Preston may have cheated on Leigh Anne with me way back in high school, but I always knew he regretted that. I spent the past three years trying to make him see that there was nothing to regret. That I was just as good as her. But even before she came back here, I felt the truth of his love for her somewhere deep inside.

When she returned to Fairhope, it was like the last straw between Preston and me. Even when he was kissing me, I knew the fire had gone out.

And I was helpless to get it back.

Leigh Anne might have met and fallen in love with someone else, but I think something about seeing her again and realizing what he’d lost made Preston start searching for something beyond what I could give him.

Yet here I am, nearly six months later, still clinging to what we had. Wishing I could make him love me.

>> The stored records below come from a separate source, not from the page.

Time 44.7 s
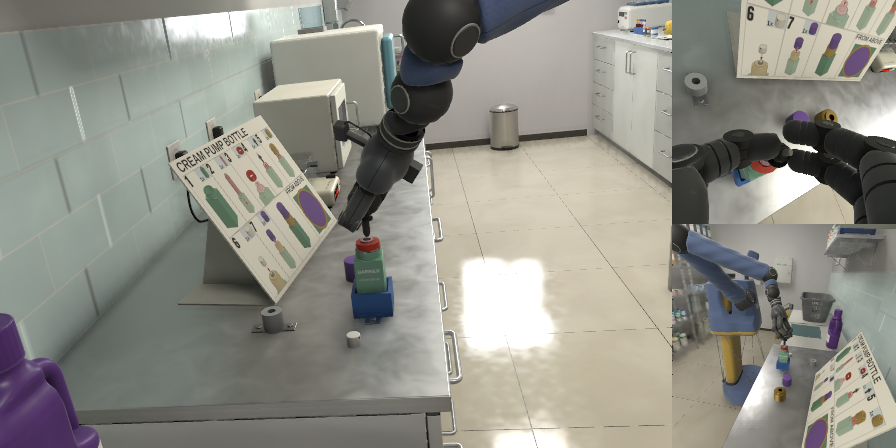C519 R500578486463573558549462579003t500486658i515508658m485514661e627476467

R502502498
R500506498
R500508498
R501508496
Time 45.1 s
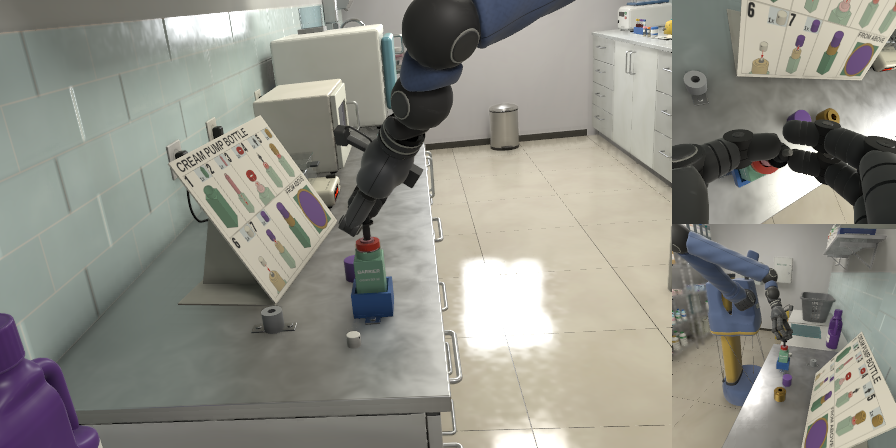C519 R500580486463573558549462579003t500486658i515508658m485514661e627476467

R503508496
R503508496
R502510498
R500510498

I start the car and head back toward my apartment, a sadness hanging heavy in my heart. I feel hopeless. Completely lost.

I think there’s been a part of me that was still hoping he’d see the light and come back to me. Even after three weeks of not talking, I guess some irrational hope still lingered. Like maybe he would see me across the quad and realize he’d made a terrible mistake.

But seeing him with someone else broke the last of that hope. It’s really over between us.

I swipe at a falling tear as I zip the car into my parking spot in front of the small apartment on the east end of campus. All I want to do is go inside, take an aspirin and crawl into bed.

The TV is on in Monica’s room, so I sneak past and close my door behind me. But when I go to set my things down on my bed, I notice a large garment bag spread across it.

My stomach twists.

Fuck
.

How could I have forgotten?

I throw my bag and coat on the floor and carefully unzip the white garment bag. I pull the red dress out and hold it up, barely able to breathe.

It’s strapless with a tight ruched bodice adorned with white pearls under the bust. The skirt flares out just above the knee. A beautiful lace pattern is hand-stitched along a split in the fabric where it ruffles and hitches up, revealing a layer of white lace underneath.

It’s my dream dress. Ordered nearly seven months ago from a very expensive boutique in Atlanta specifically for this year’s Christmas Memories Charity Ball. The ball is an event Preston’s mother throws every year at her house. I had planned on going with Preston and if I’m being honest, when I saw this dress, I had a distinct mental image of me wearing it with him kneeling at my feet, a ring stretched up toward me.